Full Example: Research Agent
Putting it all together:
async function researchLoop(goal: string): Promise<ResearchResult> {
const state: LoopState = {
turns: [{ role: 'user', content: goal }],
iteration: 0,
tokensUsed: 0,
tokenBudget: 100_000,
confidence: 0,
toolCounts: {},
llmSignaledDone: false,
};
while (true) {
const reason = shouldTerminate(state);
if (reason) {
logger.info(`Loop terminated: ${reason} after ${state.iteration} turns`);
return extractResult(state, reason);
}
// Compress context if needed
state.turns = await compressContext(state.turns);
// Get LLM decision
const response = await llm.chat({
messages: state.turns,
tools: [searchTool, readPageTool, analyzeTool],
});
state.tokensUsed += response.usage.totalTokens;
state.iteration++;
if (response.finishReason === 'stop') {
state.llmSignaledDone = true;
state.turns.push({ role: 'assistant', content: response.text });
continue;
}
// Execute tool calls
for (const call of response.toolCalls) {
state.toolCounts[call.name] = (state.toolCounts[call.name] ?? 0) + 1;
if (state.toolCounts[call.name] > 10) {
state.turns.push({
role: 'tool',
content: `Tool ${call.name} budget exhausted.
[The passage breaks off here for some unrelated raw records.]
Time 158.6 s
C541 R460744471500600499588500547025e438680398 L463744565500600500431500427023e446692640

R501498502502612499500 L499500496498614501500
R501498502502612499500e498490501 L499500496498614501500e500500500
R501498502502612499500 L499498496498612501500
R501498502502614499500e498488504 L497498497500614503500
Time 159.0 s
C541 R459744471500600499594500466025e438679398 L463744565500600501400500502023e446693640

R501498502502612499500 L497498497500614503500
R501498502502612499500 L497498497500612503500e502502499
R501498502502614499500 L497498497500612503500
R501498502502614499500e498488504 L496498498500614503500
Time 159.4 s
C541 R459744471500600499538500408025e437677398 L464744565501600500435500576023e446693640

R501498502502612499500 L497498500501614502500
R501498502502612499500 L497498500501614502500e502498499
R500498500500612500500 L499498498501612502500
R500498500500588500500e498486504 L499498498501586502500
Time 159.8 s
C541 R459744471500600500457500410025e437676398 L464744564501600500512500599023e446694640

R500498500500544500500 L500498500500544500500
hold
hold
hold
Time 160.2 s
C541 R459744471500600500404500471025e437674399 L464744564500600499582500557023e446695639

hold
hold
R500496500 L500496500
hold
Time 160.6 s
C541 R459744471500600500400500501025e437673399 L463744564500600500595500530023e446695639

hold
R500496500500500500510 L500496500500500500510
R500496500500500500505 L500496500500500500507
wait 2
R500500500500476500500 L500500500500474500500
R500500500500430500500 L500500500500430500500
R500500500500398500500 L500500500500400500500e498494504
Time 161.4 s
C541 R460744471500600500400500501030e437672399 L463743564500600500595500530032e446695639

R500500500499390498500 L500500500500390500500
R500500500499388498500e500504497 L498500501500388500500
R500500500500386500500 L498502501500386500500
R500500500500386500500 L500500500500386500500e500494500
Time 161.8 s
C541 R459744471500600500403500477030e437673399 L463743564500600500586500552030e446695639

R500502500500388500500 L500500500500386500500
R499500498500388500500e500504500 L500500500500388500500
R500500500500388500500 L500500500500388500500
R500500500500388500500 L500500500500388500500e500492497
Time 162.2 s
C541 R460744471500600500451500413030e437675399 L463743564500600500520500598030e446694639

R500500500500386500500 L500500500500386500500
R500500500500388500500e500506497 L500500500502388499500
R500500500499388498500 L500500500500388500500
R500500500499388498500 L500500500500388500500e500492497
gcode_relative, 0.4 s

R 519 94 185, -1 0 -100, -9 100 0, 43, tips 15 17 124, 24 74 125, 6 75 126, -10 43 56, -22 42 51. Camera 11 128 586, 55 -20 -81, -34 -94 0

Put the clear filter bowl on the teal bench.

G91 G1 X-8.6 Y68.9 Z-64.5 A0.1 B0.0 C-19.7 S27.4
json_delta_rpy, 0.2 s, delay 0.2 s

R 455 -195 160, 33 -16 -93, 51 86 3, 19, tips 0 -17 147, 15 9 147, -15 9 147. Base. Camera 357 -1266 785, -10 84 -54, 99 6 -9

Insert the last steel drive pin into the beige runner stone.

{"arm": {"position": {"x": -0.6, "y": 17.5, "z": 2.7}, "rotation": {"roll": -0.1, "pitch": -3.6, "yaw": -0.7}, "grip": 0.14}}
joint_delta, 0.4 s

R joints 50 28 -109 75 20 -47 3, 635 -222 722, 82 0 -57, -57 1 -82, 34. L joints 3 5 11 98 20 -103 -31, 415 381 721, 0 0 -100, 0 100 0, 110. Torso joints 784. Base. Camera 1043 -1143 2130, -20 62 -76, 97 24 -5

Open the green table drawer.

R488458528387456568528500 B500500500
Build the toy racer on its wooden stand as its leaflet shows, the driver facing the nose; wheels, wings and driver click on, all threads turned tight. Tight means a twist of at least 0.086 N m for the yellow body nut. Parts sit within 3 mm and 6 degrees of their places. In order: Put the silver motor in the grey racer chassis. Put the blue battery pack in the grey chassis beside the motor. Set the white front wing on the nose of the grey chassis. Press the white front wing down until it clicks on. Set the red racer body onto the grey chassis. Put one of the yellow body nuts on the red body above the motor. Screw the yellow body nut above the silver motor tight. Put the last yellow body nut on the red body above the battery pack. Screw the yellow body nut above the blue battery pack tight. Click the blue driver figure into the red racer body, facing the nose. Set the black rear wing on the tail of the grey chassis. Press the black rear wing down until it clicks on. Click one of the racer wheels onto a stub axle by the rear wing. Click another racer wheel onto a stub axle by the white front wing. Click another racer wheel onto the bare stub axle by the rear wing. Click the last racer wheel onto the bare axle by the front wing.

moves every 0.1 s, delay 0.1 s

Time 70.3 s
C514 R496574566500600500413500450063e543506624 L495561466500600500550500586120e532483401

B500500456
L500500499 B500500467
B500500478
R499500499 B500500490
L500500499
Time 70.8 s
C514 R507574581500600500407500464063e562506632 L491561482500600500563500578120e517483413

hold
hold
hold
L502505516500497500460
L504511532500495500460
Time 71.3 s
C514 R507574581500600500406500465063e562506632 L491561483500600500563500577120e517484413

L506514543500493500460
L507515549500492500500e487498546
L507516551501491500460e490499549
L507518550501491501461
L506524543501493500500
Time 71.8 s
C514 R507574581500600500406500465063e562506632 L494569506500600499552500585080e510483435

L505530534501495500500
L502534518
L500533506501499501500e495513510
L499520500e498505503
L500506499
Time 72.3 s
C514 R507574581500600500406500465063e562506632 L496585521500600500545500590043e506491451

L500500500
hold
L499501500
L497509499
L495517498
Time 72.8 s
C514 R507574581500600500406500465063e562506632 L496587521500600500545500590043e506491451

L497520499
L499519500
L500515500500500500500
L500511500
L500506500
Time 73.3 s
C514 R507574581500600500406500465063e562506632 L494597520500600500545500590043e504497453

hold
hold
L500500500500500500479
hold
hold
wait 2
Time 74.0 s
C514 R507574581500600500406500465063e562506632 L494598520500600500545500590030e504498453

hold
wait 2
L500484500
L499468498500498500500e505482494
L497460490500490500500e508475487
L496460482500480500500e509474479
Use a different approach.`,
});
continue;
}
const result = await executeWithTimeout(call, 30_000);
state.turns.push({ role: 'tool', content: JSON.stringify(result) });
}
}
}This loop handles termination (four conditions), context compression, tool budgets, and timeouts. It's roughly 40 lines. Production agents add error handling, observability, and retry logic — but this is the skeleton that every agent shares.
The ReAct loop is the foundation. [Sequential chaining](/guides/sequential-chaining-ai-agents) composes multiple loops into pipelines. [Reflection and critique](/guides/reflection-critique-loops-ai-agents) adds a second loop that reviews the first loop's output. But it all starts here — reason, act, observe, repeat.